| layout | default |
|---|---|
| title | Chapter 2: Datascript Deep Dive |
| nav_order | 2 |
| has_children | false |
| parent | Athens Research Knowledge Graph |
Welcome to Chapter 2: Datascript Deep Dive. In this part of Athens Research: Deep Dive Tutorial, you will build an intuitive mental model first, then move into concrete implementation details and practical production tradeoffs.

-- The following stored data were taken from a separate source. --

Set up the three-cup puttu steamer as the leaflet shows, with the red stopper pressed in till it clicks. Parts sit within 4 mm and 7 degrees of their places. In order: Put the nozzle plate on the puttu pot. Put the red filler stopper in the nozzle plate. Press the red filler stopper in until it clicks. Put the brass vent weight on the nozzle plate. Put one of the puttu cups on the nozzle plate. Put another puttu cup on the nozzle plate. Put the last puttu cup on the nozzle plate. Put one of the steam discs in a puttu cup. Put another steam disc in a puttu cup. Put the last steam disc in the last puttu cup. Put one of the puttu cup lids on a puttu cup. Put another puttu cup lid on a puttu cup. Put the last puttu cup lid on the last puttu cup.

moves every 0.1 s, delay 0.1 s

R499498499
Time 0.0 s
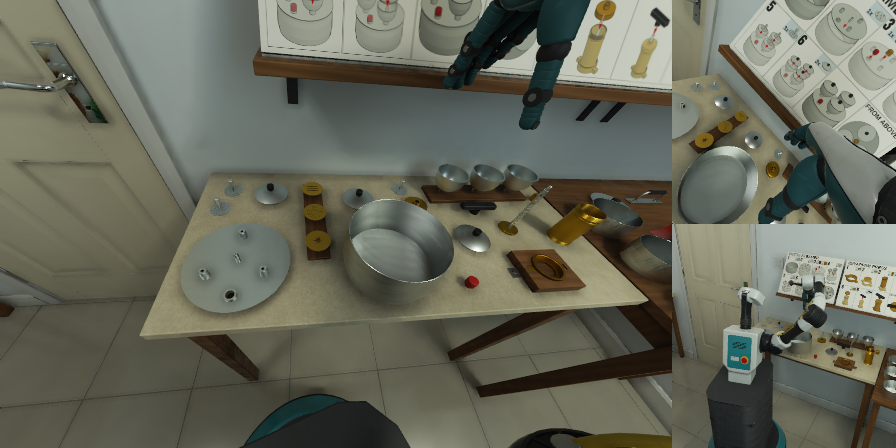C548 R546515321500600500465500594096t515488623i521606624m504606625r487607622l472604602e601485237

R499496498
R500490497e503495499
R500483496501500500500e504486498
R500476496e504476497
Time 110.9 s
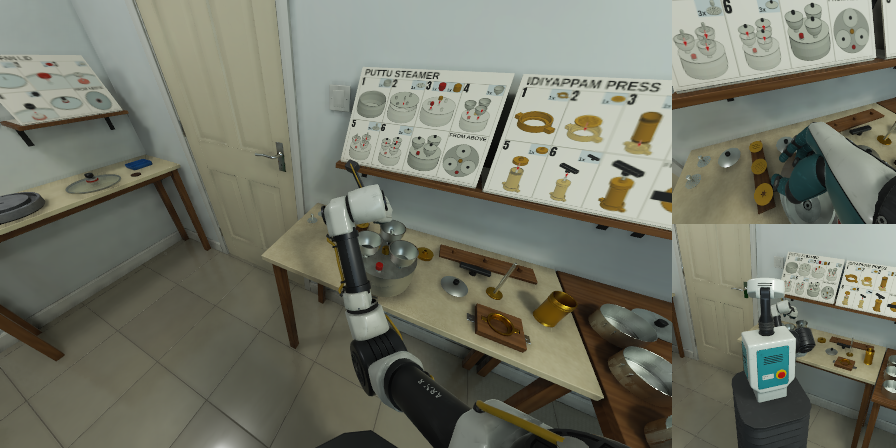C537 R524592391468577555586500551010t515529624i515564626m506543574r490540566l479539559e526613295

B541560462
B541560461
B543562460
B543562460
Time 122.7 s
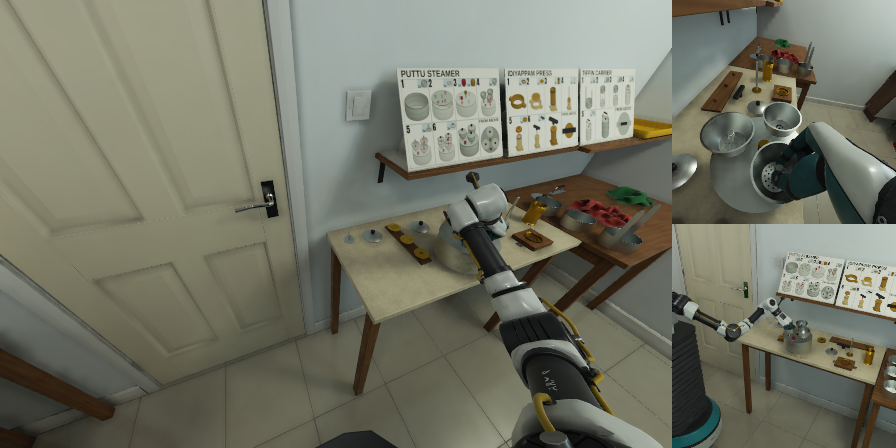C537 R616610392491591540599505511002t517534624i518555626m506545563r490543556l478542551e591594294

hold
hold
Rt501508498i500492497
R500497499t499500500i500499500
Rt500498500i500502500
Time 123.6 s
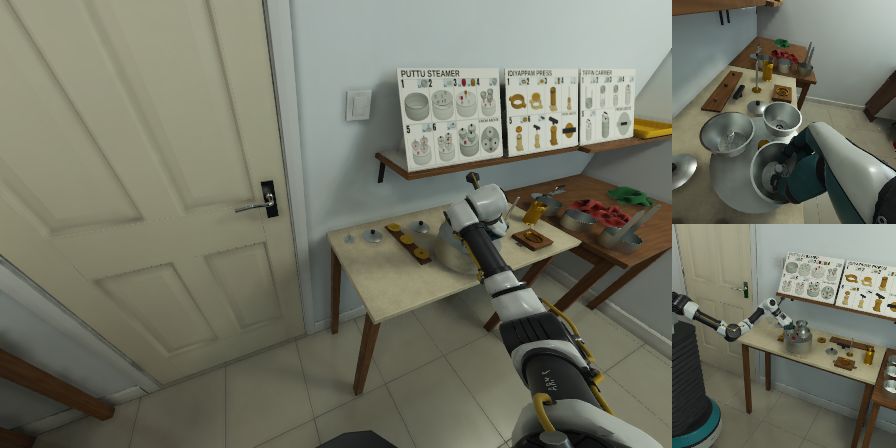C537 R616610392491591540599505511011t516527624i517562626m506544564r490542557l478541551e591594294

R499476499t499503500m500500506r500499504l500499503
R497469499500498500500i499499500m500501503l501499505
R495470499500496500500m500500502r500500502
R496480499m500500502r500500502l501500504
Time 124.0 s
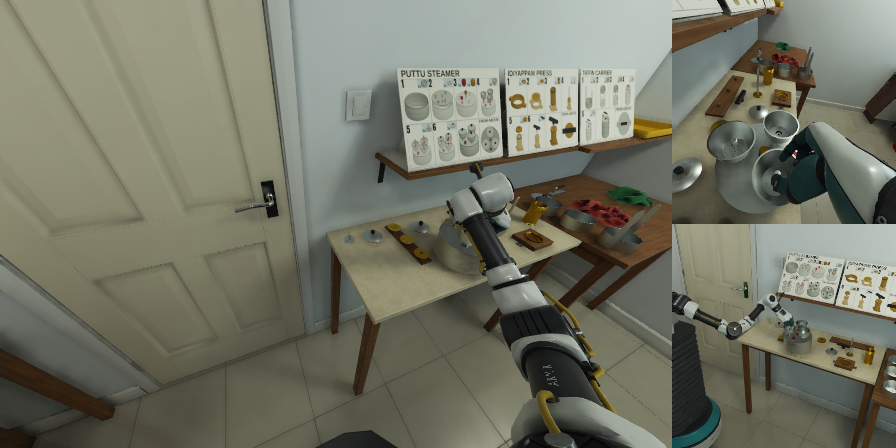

Understanding the in-memory graph database that powers Athens Research
By the end of this chapter, you'll understand:
- Datascript's core concepts and architecture
- Datalog query patterns for graph traversal
- Transaction semantics and data consistency
- Performance characteristics and optimization strategies
- Integration patterns with ClojureScript applications
Datascript is an implementation of Datomic's principles for the client-side:
;; Datascript connection
(require '[datascript.core :as d])
;; Create database
(def conn (d/create-conn {}))
;; Add data
(d/transact! conn [{:db/id -1
:block/uuid #uuid "12345678-1234-1234-1234-123456789012"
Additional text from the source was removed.